Maybe SP does all that whizzy stuff. I just saw it being unutterably stupid, slow and unreliable in practice.

I can relate to your experience.

I have seen SharePoint installations at big corporations and they are horrible.

In one case there was a central SharePoint group that has commissioned the sites. So we had a highly restricted, utterly gutted and badly corporate styled thing that was practically useless.

Add to that that there was a weird mix of public and enterprise editions (which cost a bunch of money and were frowned upon by the org unit).

In this environment you can sit back and watch productivity and common sense being choked to death. Enterprise is a weird place.

Not sure what version of SharePoint you were using, but recent versions most definitely obey access rules - if you don't have access to a document, you don't see it in the search results.

You will find that SharePoint 2013 with FAST has already fixed those problems - search is really powerful and fully customizable.

No share point does not store history. Get a file above a certain size, and that magically just stops working.

Every time I've seen share point used, everyone described it the same way. Its where documents go to die.

So far at the current gig a share point "upgrade" has meant that all our fun use of the old install is useless. All of the sudden wikis look more useful.

Burn me once and all that. Oh and search, yeah that search is about as useful as altavista was back in the day.

Sharepoint has every possible feature, in the sense it exists on a product information sheet. But every possible feature is implemented in such a terrible way that actually using it is more trouble than just about any alternative, including the "rename file to include version number and then email it around" method.

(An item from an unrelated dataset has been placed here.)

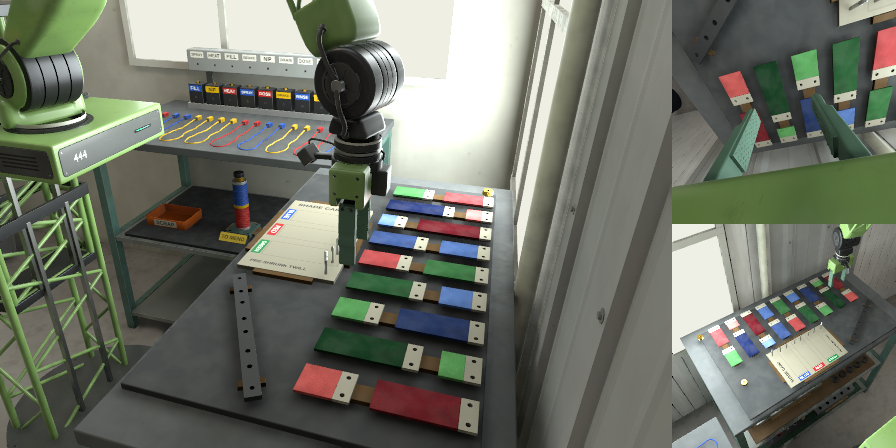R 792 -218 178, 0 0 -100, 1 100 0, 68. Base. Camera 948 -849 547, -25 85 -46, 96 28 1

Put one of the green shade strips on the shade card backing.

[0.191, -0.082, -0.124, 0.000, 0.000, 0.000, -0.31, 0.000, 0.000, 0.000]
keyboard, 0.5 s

Will someone please kill sharepoint already?

Last place I worked we were using Sharepoint as a CMS for two large e-commerce sites so that the PM's could make changes when they wanted to.

Let that sink in for a moment.

>Except SharePoint does store history and you can...

It does until it doesn't. Just like "Plays for Sure(TM)," also from MS, worked until it didn't.

> Just like "Plays for Sure(TM)," also from MS, worked until it didn't.

Are you referring to unintended technical defects or DRM?

I think he's referring to when they made sure that "plays for sure" drm license/authentication/whatever servers got shut down so all the music you bought became a bunch of bits in a bucket.

Yes, the shutdown is what I was referring to, as you correctly inferred. Technically it may have all worked but when they pulled the plug on the servers, the value of any previous marketing assurances became clear.

Please feel free to teach that to all of the people forced to use SharePoint, who mostly don't know about that. And SharePoint's obtuse interface does not make that particularly easy to discover.

If it's a tool used for your job I'd suggest they spent 30 minutes to learn it. Would you allow a dev to just start using Git with no training at your company? Would you cut the dev any slack if he complained about Git without bothering to learn how to use it first?

> If it's a tool used for your job I'd suggest they spent 30 minutes to learn it.

By all means. How do they know when they're done learning it? It's by definition difficult to tell the difference between missing functionality and hard-to-discover functionality.

Your comment is witty, but I have absolutely no idea what it has to do with OneDrive modifying files. It's not even about Microsoft or the effects of any of their choices or policies - it's about stupid managers.

> ... I have absolutely no idea what it has to do with OneDrive modifying files

The article is about Onedrive for Business. Which is nothing more than a Sharepoint Document Library in the users MySite. And that is probably also the cause of the behaviour that the autor is describing: there's probably some workflow or other weird SharePoint feature at work, that was installed or activated unknowingly.

Well, that. Also about how bad SharePoint is, and the kind of people who think that it's okay, when it's not. I wouldn't put my data there because the types of things you run into on SP are endemic and fractally bad.

"I wouldn't put my data there because the types of things you run into on SP are endemic and fractally bad." Yes, there is nothing good about SP. But have you tried version controlling office files? That's easy right, just save as office xml and push. Oh wait, what is all this? User state in the xml file? Currently active spread sheet tab? Currently selected cell? Nightmare!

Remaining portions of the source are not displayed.